Ne serait-il pas suffisant pour Biden de dire explicitement que les sanctions contre la Russie ont peu de chances d’être levées, que les perturbations de l’approvisionnement se poursuivront et que l’inflation et les taux d’intérêt augmenteront pour pousser les marchés « au bord du gouffre » ?

Ce sont des inconnues. Mais la peur touche à la « survie » des États-Unis, c’est-à-dire à la survie de l’hégémonie du dollar. Tout comme la guerre de la Grande-Bretagne contre l’Allemagne n’a pas justifié ou restauré le système colonial (bien au contraire), la guerre de l’équipe Biden en Russie n’a pas confirmé le soutien à l’ordre mondial dirigé par les États-Unis. Au contraire, il a déclenché une vague de défiance contre l’ordre mondial.

Le changement d’humeur dans le monde risque de déclencher une spirale du diable : « L’assouplissement du système pétrodollar pourrait porter un coup significatif au marché obligataire des bons du Trésor américain. Une baisse de la demande de dollars sur la scène internationale entraîne automatiquement une dépréciation de la monnaie et, de facto, une baisse de la demande de bons du Trésor en provenance de Washington. Et cela, à son tour, conduira – mécaniquement – à une hausse des taux d’intérêt.

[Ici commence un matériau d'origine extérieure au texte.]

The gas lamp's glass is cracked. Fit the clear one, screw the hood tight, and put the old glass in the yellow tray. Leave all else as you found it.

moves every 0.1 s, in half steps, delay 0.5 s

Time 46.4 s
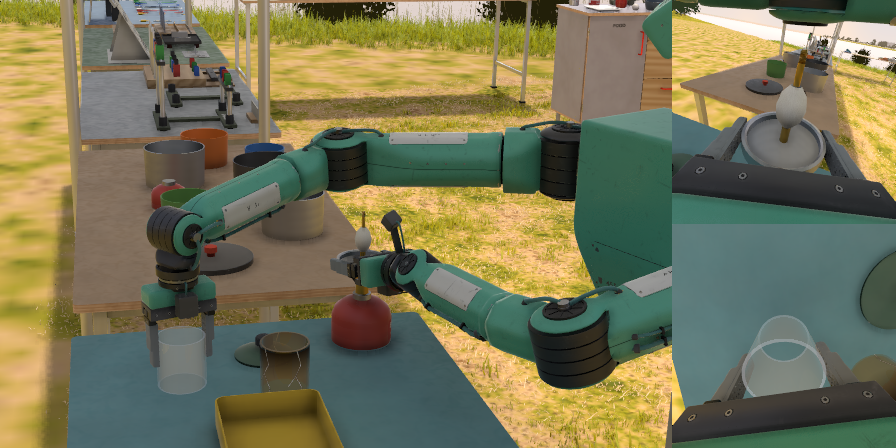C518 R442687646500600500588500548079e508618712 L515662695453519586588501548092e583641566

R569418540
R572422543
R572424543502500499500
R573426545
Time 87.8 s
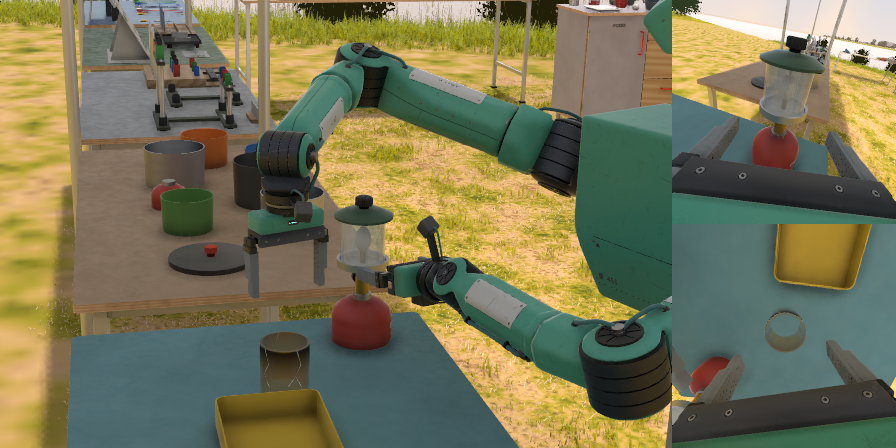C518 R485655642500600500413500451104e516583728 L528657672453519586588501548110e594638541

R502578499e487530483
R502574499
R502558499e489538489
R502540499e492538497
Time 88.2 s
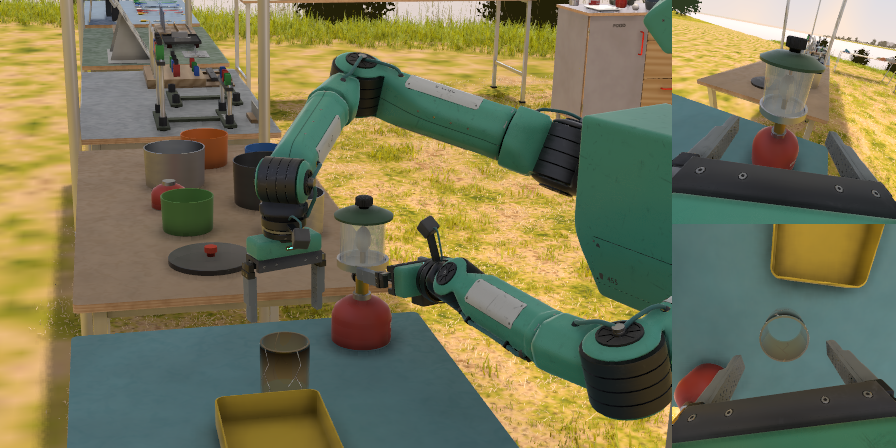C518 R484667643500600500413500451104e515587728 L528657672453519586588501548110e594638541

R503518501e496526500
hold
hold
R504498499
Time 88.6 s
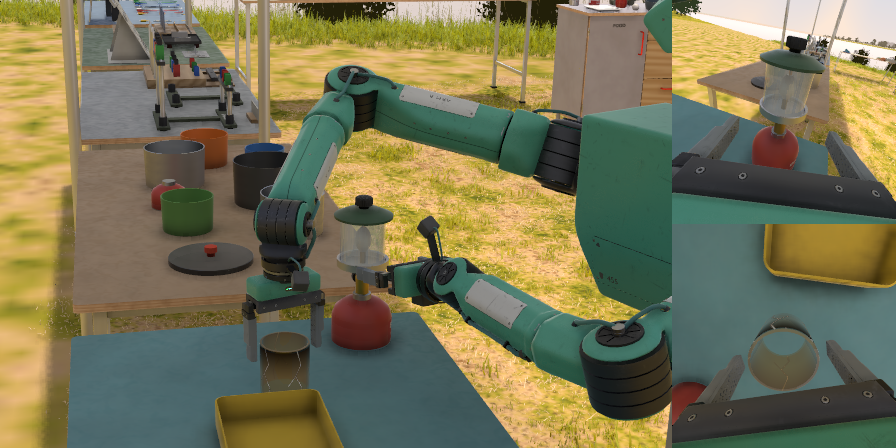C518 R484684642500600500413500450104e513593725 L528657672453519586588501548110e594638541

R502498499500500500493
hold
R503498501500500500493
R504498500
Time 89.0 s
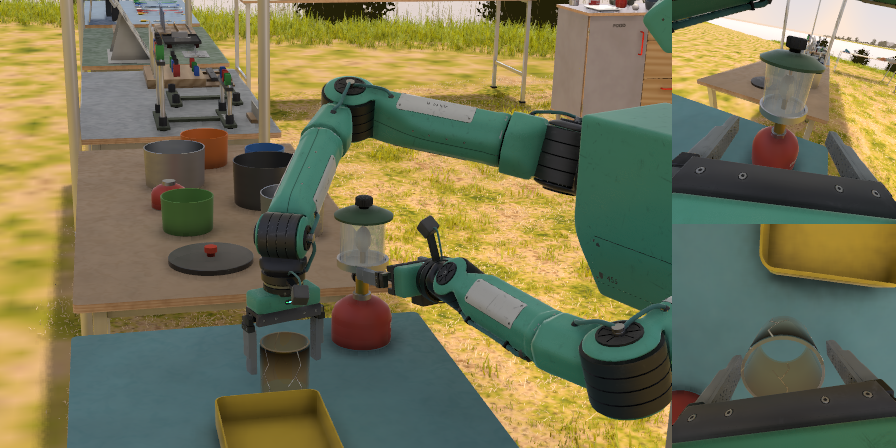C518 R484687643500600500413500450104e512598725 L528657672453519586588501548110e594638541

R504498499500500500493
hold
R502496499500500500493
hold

Dans des eaux aussi troubles, l’équipe Biden ne devrait-elle pas s’assurer que le public occidental ne soit pas au courant de l’incertitude en poursuivant le récit « l’Ukraine gagne »? L’un des principaux objectifs a toujours été de freiner l’inflation et les anticipations de taux d’intérêt en maintenant les espoirs d’effondrement de Moscou. Un effondrement qui ramènerait la sphère occidentale à la « normale » avec une énergie russe abondante et bon marché et des matières premières bon marché et abondantes.

Les États-Unis ont un contrôle extraordinaire sur les médias et les plateformes sociales occidentaux. Se pourrait-il que le personnel de la Maison Blanche espère garder le doigt sur la digue pour contenir la marée, en espérant que l’inflation s’affaiblira (par un deus ex machina indéfini) – et que l’Amérique sera épargnée par l’avertissement de Jamie Dimon à New York en juin dernier lorsqu’il a changé sa description des perspectives économiques de tempête à ouragan?

Cependant, essayer d’atteindre ces deux objectifs – une Russie affaiblie et le maintien de l’hégémonie mondiale du dollar – pourrait ne pas être possible. Il y a un danger que ni l’un ni l’autre ne soient atteints – comme la Grande-Bretagne l’a découvert après la Seconde Guerre mondiale. Au lieu de cela, la Grande-Bretagne se considérait comme un « échec ».